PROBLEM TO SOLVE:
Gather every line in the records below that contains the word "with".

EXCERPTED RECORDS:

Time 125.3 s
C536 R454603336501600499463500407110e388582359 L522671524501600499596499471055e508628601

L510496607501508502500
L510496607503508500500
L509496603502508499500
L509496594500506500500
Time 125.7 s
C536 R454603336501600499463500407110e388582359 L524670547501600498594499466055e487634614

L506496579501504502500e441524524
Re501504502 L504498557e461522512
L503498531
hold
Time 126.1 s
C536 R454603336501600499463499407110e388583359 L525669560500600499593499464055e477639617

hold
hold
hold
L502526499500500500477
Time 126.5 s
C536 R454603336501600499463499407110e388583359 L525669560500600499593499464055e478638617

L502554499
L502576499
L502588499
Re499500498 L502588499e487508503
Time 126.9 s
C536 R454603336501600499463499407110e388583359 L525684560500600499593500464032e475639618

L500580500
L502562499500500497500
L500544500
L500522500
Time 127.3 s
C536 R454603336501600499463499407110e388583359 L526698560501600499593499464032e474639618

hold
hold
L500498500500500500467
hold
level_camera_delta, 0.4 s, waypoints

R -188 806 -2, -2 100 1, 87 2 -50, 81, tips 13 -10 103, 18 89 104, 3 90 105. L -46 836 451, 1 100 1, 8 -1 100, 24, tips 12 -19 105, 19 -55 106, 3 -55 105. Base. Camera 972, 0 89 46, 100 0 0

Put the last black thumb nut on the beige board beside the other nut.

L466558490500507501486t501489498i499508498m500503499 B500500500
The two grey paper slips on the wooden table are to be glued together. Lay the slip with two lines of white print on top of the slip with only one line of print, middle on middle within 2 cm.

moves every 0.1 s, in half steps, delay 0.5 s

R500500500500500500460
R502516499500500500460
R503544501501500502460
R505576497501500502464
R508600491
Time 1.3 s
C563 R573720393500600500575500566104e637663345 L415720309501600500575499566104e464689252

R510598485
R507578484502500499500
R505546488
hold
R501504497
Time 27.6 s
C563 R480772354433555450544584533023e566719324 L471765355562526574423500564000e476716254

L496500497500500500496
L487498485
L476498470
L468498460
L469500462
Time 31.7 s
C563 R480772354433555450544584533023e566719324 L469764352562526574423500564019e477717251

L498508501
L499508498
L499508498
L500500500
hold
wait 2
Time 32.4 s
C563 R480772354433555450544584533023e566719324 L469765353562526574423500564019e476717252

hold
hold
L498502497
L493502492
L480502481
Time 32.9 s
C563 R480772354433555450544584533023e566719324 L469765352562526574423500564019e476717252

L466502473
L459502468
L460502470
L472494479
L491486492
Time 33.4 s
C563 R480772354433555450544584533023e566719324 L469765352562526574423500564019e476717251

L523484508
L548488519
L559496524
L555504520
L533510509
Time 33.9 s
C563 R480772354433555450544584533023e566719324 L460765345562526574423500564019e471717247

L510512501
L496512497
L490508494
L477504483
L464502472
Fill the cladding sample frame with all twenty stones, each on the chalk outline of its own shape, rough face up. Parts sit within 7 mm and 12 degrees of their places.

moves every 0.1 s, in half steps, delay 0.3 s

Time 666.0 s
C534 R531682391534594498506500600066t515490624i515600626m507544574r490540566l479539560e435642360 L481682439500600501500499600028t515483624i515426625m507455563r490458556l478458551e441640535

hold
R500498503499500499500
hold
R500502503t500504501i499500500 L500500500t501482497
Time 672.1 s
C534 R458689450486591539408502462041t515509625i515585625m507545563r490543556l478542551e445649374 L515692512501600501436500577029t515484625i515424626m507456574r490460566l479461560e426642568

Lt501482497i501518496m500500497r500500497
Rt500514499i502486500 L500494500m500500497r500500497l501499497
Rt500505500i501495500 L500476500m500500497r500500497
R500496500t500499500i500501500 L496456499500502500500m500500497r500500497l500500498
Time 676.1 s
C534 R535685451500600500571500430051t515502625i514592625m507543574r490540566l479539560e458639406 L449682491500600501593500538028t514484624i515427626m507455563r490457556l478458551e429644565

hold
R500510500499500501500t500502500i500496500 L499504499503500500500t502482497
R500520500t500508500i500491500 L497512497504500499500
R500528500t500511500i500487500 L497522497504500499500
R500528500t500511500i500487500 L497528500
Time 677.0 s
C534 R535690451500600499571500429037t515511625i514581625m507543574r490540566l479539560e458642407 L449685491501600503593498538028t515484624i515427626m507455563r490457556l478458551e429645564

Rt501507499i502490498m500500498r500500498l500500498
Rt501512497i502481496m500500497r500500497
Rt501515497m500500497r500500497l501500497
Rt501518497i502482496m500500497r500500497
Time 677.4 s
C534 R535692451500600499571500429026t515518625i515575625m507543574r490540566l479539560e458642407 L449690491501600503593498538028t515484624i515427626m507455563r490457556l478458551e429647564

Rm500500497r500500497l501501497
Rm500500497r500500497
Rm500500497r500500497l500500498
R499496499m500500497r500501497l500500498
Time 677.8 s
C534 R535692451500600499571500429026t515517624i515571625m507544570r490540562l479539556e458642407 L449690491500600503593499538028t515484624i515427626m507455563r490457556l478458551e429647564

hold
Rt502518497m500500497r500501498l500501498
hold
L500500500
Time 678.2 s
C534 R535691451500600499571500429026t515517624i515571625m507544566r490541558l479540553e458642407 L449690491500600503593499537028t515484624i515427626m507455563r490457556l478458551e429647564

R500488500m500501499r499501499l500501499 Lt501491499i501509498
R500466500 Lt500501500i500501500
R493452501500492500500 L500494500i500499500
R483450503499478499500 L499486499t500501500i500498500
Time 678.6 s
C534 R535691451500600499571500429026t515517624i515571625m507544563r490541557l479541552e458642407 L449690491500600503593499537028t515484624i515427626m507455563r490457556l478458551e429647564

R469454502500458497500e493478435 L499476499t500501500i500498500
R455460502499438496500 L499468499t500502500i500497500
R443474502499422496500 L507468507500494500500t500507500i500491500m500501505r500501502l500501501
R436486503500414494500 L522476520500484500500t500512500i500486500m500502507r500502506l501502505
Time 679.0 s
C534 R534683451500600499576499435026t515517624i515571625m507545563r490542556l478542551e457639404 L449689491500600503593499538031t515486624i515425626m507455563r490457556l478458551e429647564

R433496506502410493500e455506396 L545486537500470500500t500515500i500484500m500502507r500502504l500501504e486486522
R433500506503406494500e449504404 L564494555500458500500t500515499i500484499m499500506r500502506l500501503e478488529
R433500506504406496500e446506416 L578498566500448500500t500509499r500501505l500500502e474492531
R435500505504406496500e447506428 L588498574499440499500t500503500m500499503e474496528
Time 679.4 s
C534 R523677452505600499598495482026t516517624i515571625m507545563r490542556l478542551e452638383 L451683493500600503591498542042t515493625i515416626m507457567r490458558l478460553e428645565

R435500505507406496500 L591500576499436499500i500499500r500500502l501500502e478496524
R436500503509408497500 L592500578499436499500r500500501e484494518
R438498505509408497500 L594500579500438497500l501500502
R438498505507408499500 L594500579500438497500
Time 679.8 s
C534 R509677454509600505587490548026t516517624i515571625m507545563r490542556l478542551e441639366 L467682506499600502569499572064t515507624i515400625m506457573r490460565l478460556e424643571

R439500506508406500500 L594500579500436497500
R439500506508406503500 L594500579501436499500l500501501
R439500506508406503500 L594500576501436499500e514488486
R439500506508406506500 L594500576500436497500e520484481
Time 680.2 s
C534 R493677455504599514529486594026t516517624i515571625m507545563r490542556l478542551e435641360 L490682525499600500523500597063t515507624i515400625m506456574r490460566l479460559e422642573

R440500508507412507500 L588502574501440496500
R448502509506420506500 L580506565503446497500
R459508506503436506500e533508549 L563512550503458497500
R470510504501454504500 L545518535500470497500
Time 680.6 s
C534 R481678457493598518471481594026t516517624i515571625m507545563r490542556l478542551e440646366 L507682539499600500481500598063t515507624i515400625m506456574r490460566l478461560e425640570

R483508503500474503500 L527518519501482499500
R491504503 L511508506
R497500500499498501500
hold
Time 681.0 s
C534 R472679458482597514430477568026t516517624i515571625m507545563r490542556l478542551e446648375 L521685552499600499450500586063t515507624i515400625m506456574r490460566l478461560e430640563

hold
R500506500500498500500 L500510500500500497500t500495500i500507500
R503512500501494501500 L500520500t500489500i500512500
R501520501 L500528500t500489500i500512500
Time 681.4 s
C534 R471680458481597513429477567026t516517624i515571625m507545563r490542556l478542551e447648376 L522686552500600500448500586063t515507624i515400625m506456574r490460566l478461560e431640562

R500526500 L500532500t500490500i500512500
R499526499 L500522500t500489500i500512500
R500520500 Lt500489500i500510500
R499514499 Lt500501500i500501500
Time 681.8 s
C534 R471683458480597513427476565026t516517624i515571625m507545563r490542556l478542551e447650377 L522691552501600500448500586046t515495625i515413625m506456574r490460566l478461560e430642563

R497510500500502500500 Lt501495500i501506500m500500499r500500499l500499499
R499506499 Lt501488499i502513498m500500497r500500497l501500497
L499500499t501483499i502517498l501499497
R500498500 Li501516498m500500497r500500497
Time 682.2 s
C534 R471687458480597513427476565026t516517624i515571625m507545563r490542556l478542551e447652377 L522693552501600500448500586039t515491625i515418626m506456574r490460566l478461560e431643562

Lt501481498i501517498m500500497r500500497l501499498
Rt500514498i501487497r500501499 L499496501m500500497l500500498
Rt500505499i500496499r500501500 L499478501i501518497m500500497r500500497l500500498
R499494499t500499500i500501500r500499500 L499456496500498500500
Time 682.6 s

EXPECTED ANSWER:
The two grey paper slips on the wooden table are to be glued together. Lay the slip with two lines of white print on top of the slip with only one line of print, middle on middle within 2 cm.
Fill the cladding sample frame with all twenty stones, each on the chalk outline of its own shape, rough face up. Parts sit within 7 mm and 12 degrees of their places.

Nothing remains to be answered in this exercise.